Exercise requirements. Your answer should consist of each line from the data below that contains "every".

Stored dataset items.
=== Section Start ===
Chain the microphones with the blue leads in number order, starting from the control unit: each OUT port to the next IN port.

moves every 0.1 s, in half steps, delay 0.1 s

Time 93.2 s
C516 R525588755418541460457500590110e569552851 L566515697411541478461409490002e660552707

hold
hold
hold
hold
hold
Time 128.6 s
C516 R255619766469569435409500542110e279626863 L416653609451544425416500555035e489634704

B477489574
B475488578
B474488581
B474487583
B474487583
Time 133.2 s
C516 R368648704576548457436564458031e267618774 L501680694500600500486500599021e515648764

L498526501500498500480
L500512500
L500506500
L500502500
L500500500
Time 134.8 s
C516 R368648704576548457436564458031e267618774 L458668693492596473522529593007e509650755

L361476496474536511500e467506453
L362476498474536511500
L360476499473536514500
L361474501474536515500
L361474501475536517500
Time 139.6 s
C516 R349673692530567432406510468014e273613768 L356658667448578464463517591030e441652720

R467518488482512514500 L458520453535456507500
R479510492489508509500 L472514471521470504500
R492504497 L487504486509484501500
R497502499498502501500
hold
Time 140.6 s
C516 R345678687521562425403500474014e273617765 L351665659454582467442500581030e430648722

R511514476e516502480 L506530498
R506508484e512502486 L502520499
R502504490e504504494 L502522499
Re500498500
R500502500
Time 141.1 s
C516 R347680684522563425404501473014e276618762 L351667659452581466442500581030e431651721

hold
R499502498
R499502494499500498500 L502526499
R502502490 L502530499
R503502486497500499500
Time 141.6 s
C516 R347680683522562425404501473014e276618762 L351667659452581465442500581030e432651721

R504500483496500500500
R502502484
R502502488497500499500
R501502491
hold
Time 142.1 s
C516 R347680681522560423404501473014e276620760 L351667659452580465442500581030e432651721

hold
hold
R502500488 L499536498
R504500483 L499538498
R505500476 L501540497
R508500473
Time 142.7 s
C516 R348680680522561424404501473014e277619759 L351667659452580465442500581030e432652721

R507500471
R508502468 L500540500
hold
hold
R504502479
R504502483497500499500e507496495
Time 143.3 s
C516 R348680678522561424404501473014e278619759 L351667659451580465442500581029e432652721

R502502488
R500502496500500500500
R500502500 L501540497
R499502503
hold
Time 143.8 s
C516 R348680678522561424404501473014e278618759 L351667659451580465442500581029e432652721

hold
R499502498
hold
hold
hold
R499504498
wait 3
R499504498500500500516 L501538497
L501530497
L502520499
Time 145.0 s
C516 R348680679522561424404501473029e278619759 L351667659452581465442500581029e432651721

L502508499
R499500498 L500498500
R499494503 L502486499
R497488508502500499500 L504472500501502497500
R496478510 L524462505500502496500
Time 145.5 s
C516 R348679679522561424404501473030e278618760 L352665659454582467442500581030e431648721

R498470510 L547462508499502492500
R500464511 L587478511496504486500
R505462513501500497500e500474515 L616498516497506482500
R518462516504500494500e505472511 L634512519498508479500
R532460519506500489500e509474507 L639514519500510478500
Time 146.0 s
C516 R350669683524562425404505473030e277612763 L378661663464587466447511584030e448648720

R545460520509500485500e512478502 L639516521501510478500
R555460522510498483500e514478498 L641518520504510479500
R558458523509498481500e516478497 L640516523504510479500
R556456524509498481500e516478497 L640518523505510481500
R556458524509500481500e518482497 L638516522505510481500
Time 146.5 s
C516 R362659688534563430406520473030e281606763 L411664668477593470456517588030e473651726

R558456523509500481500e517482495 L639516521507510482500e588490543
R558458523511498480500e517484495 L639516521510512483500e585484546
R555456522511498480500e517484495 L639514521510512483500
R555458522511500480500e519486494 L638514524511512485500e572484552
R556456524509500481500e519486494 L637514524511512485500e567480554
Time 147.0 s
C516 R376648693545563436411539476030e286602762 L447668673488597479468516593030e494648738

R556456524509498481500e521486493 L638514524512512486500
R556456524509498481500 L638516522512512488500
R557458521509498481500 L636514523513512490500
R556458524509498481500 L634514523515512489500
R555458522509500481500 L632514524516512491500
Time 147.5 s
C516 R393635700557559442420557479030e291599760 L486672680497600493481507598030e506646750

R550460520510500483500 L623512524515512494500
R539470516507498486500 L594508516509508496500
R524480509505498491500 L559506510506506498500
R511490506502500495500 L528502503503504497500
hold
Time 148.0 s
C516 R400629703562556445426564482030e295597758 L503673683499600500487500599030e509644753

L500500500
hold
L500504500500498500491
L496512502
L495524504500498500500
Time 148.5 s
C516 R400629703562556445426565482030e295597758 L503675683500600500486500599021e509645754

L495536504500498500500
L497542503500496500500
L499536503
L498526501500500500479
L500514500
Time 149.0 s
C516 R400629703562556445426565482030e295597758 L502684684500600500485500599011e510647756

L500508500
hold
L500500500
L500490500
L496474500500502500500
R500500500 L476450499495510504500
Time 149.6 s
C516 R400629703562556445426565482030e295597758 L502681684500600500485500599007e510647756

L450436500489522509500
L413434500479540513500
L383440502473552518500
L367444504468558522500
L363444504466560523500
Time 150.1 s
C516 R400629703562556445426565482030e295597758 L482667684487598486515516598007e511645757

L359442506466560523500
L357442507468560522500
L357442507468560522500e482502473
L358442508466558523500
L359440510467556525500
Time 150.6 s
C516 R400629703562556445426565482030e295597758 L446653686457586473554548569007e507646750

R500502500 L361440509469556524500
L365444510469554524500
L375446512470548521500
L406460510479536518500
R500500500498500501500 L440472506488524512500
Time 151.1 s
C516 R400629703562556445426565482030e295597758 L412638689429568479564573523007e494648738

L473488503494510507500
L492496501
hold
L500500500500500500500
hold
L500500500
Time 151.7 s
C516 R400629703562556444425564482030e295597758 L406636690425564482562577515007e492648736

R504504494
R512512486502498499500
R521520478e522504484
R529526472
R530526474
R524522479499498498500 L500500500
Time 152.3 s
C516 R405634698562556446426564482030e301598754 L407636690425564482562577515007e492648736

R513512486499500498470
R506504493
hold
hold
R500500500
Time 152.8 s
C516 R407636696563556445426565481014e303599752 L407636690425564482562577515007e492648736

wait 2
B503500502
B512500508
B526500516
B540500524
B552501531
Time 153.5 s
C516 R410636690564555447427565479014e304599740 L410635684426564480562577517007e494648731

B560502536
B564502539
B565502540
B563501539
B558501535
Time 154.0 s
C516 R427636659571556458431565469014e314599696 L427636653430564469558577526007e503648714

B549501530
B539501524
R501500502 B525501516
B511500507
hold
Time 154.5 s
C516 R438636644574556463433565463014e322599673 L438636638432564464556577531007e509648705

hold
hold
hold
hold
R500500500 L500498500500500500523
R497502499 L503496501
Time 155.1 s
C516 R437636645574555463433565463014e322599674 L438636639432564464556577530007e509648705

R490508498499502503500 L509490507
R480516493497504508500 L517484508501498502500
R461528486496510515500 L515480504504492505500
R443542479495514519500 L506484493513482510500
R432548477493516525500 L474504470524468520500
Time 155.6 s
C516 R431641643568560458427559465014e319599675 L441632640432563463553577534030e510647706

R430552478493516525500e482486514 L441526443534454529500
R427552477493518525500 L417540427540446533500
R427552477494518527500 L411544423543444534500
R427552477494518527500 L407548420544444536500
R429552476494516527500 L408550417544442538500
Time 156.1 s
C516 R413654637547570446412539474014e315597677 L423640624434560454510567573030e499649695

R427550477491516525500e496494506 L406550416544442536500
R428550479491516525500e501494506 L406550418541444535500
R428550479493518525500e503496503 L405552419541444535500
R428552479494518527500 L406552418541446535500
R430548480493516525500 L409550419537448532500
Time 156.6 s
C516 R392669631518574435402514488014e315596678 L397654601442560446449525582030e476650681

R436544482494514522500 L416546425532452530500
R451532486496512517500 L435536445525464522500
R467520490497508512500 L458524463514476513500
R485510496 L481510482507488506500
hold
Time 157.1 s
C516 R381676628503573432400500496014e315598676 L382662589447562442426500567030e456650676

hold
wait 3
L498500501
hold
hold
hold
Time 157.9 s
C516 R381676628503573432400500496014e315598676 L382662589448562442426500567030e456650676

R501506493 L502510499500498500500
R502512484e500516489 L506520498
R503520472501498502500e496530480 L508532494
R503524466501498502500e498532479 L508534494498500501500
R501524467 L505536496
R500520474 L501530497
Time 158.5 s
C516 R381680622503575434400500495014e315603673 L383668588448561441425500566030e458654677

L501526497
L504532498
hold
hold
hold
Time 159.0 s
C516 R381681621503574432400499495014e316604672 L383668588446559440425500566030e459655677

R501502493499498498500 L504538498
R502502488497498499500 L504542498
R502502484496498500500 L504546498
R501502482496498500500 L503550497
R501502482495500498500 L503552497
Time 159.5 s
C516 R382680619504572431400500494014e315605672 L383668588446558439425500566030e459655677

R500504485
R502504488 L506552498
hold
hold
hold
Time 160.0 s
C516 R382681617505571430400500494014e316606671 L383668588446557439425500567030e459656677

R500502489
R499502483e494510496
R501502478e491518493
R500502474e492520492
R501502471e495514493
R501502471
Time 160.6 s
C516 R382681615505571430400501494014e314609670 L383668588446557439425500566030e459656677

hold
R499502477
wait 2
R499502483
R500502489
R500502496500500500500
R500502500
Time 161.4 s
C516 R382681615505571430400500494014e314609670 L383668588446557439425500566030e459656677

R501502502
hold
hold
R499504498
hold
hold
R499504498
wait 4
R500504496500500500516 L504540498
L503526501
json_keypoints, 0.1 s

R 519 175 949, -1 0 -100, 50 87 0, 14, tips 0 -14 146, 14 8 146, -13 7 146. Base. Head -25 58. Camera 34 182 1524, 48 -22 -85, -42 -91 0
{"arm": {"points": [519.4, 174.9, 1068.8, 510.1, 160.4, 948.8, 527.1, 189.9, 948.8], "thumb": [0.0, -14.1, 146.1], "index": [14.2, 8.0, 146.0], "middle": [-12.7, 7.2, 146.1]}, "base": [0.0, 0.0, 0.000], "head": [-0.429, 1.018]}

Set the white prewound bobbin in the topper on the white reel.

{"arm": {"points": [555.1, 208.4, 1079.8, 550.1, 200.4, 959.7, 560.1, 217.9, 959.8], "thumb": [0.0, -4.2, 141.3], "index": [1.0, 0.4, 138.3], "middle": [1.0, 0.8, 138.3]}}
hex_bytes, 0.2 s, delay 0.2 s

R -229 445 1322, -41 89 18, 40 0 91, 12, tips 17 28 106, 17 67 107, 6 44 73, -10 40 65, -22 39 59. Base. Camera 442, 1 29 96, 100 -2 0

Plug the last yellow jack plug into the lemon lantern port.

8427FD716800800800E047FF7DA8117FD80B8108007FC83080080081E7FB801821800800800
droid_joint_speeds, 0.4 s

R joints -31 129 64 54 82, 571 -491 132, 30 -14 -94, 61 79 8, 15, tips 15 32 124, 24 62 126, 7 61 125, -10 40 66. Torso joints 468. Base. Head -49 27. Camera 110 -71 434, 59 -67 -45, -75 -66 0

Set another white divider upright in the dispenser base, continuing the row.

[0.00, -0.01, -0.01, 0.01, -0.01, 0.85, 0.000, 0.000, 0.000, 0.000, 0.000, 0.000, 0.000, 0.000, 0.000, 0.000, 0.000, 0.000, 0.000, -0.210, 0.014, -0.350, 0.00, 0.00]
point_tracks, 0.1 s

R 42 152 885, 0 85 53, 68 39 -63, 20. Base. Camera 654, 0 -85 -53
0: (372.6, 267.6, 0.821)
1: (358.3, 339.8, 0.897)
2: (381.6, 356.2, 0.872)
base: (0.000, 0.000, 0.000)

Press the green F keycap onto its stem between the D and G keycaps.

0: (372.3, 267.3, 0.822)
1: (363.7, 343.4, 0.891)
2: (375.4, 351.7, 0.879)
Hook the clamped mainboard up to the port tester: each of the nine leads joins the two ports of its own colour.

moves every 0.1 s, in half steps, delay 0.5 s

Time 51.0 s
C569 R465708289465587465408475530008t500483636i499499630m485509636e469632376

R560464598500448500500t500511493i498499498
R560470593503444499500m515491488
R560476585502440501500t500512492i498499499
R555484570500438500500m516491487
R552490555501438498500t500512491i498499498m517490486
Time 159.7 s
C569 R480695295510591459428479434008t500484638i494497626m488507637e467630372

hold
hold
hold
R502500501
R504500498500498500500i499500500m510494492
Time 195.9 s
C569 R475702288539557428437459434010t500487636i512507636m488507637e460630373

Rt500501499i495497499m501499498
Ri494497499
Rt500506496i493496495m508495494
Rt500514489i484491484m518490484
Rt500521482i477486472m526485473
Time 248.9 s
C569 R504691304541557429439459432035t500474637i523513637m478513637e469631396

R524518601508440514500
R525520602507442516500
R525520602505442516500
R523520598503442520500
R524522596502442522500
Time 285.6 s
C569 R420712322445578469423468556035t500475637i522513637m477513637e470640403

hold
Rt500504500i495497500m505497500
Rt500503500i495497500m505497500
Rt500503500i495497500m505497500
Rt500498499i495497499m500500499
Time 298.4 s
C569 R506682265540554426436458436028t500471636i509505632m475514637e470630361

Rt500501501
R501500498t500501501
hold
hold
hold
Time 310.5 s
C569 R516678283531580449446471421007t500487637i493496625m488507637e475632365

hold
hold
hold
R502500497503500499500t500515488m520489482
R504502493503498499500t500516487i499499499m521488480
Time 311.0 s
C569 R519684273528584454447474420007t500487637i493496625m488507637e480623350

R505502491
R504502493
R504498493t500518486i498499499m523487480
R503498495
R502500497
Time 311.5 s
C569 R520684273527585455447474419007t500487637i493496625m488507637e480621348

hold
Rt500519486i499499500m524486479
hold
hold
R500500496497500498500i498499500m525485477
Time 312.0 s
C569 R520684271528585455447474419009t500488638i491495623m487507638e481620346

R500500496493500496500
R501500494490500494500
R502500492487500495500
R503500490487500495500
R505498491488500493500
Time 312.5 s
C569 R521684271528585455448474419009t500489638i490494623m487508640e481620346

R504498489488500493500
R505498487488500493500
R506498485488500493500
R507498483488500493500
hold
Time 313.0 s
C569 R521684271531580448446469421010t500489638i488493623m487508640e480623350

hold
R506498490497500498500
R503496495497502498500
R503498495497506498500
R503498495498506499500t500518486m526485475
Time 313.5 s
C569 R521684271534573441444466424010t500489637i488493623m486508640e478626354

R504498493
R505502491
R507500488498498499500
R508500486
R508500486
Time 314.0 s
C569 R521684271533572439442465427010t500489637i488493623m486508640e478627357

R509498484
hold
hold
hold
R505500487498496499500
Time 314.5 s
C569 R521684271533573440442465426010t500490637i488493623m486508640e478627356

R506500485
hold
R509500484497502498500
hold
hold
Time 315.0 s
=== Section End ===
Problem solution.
moves every 0.1 s, in half steps, delay 0.1 s
moves every 0.1 s, in half steps, delay 0.5 s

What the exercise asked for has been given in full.